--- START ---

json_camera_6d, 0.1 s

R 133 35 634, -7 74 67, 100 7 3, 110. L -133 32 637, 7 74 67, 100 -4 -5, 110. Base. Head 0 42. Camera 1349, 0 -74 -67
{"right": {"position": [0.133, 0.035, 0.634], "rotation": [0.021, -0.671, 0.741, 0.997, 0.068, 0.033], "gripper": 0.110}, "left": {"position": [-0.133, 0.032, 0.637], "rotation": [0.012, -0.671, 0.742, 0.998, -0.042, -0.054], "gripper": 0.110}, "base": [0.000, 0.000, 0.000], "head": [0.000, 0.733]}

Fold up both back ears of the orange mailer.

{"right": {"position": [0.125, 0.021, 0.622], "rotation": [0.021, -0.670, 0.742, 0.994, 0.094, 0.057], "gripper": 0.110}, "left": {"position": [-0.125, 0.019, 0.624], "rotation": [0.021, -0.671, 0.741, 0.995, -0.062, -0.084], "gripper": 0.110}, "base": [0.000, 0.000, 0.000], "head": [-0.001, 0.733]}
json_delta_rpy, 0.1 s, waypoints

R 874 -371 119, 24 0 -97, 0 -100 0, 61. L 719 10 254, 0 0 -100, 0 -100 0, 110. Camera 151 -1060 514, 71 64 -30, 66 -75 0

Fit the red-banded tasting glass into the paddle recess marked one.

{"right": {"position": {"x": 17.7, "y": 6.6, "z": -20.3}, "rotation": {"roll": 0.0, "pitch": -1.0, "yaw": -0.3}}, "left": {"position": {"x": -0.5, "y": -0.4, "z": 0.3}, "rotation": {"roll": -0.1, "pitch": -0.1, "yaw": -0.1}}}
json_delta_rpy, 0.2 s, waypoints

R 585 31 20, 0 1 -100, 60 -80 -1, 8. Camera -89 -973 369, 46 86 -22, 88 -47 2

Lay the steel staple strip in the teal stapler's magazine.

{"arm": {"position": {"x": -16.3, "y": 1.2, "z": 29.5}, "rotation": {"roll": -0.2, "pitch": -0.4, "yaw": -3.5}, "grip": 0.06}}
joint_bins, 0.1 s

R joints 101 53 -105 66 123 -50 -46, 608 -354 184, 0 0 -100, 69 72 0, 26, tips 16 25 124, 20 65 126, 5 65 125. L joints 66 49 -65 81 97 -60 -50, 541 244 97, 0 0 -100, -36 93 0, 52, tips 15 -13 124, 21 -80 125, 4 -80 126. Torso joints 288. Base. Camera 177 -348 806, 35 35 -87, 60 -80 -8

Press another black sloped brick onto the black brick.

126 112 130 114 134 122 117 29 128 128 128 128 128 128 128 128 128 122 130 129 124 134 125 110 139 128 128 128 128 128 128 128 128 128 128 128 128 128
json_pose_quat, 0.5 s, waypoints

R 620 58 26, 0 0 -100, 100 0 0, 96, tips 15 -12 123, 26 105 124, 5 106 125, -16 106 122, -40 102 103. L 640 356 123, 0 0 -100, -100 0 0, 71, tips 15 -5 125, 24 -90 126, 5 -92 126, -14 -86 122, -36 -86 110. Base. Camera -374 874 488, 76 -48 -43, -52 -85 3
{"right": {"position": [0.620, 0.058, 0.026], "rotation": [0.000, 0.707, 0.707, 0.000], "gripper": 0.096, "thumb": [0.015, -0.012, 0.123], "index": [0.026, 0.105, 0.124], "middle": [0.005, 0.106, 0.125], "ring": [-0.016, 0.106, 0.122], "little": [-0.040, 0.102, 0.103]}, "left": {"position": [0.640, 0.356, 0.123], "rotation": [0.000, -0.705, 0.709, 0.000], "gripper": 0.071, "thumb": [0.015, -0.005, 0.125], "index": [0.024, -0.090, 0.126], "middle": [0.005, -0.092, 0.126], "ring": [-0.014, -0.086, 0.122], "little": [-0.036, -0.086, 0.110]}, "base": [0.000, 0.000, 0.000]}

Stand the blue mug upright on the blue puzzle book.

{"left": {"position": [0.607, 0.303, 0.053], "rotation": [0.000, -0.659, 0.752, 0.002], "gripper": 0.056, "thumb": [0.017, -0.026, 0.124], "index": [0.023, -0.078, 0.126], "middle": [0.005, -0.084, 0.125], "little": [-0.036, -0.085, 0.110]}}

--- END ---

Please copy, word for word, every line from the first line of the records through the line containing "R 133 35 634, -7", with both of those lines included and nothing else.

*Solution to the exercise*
json_camera_6d, 0.1 s

R 133 35 634, -7 74 67, 100 7 3, 110. L -133 32 637, 7 74 67, 100 -4 -5, 110. Base. Head 0 42. Camera 1349, 0 -74 -67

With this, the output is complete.